Welchen Sinn hat das Patenamt?
Zu Anfang hatten die Paten in der Kirche die Aufgabe die christliche
Erziehung des Täuflings zu übernehmen. Sie waren Mitglieder
der christlichen Gemeinde und haben den in der Regel Erwachsenen Täuflingen
die christliche Lehre und das Glaubensbekenntnis nahe gebracht. Nach
dem Unterricht wurden sie dann getauft.
Mit zunehmender Christianisierung wurde das Amt dann eines, das nach
der Taufe seine Bedeutung bekam. Der Pate blieb aber für die christliche
Erziehung mit verantwortlich. Heute bietet die Kirche dafür eine
große Anzahl zusätzlicher Hilfen (Religionsunterricht, Konfirmandenunterricht,
Kinder- und Jugendarbeit, Kindergottesdienst), weshalb der Pate in dieser
Hinsicht entlastet ist. Dennoch begleitet er das leben des Täuflings
kontinuierlich und kann als elterlicher Freund die Erziehung unterstützen.
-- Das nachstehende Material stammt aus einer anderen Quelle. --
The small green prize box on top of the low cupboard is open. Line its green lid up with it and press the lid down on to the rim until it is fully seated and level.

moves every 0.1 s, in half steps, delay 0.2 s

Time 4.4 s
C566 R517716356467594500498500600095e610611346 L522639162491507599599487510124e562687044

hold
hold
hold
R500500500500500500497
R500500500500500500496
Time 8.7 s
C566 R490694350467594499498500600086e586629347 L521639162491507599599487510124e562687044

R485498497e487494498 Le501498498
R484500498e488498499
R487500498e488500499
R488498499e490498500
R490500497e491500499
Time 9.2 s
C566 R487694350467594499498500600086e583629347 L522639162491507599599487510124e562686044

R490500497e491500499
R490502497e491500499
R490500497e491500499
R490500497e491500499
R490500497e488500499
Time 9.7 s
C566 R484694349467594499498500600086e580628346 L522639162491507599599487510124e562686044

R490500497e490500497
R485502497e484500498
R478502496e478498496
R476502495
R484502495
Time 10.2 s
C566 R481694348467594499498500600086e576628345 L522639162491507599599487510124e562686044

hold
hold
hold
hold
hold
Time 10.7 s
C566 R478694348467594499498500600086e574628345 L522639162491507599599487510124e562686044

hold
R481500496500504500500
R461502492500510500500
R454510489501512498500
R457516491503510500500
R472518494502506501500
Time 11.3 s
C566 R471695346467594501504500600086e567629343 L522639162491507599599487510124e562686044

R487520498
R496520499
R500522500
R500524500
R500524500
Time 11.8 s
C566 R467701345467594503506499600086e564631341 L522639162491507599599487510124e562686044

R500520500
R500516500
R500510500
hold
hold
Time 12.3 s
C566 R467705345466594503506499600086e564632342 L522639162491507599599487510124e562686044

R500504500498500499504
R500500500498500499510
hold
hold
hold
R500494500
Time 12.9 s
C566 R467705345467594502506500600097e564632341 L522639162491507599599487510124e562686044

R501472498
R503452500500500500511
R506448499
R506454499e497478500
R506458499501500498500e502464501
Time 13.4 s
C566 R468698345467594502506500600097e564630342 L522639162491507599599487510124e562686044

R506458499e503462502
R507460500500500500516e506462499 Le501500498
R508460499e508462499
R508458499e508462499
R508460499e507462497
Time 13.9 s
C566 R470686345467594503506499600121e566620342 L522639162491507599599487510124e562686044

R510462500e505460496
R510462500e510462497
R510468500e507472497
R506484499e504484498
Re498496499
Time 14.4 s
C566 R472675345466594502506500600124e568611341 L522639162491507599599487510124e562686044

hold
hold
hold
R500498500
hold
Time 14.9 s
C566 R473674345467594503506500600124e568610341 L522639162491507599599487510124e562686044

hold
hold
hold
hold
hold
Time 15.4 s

Ideal ist es, wenn er so zu einer Vertrauensperson wird und nicht nur
zum Abliefern der Geschenke "mißbraucht" wird.
Wer kann Pate werden?
Pate kann werden, wer Mitglied der Kirche ist. In der evangelischen
Kirche muß er dazu auch konfirmiert sein. Aber auch ein katholischer
Christ kann Pate werden, wenn er seiner Kirche noch angehört. In
der Regel soll wenigstens ein Pate auch evangelisch sein, um dem Patenkind
auch vermitteln zu können, wie es ist evangelisch zu sein.
Müssen Paten der
Kirche angehören?
Das Patenamt ist ein kirchliches Amt, Eltern machen dazu Vorschläge,
wer es übernehmen kann. Zum christlichen Glauben hinführen
und in die Kirche einführen kann selbstverständlich nur, wer
auch selbst Mitglied ist. Deshalb ist die Kirchenmitgliedschaft in jedem
Falle Voraussetzung für das Patenamt.
Wieviele Paten soll
das Kind haben?
Ein Kind soll mindestens einen Paten haben. Nach oben hin ist die Zahl
offen, aber es ist wenig sinnvoll, dass es mehr als vier Paten sind.
Was ist, wenn ich keine
Paten finde?
Die Gemeinde ist unter Umständen bei der Suche nach Paten behilflich.
In jedem Falle, sollten Sie in diesem Falle ein Gespräch mit dem/der
zuständigen Pfarrer/in führen. In keinem Fall soll die Taufe
an fehlenden Paten scheitern.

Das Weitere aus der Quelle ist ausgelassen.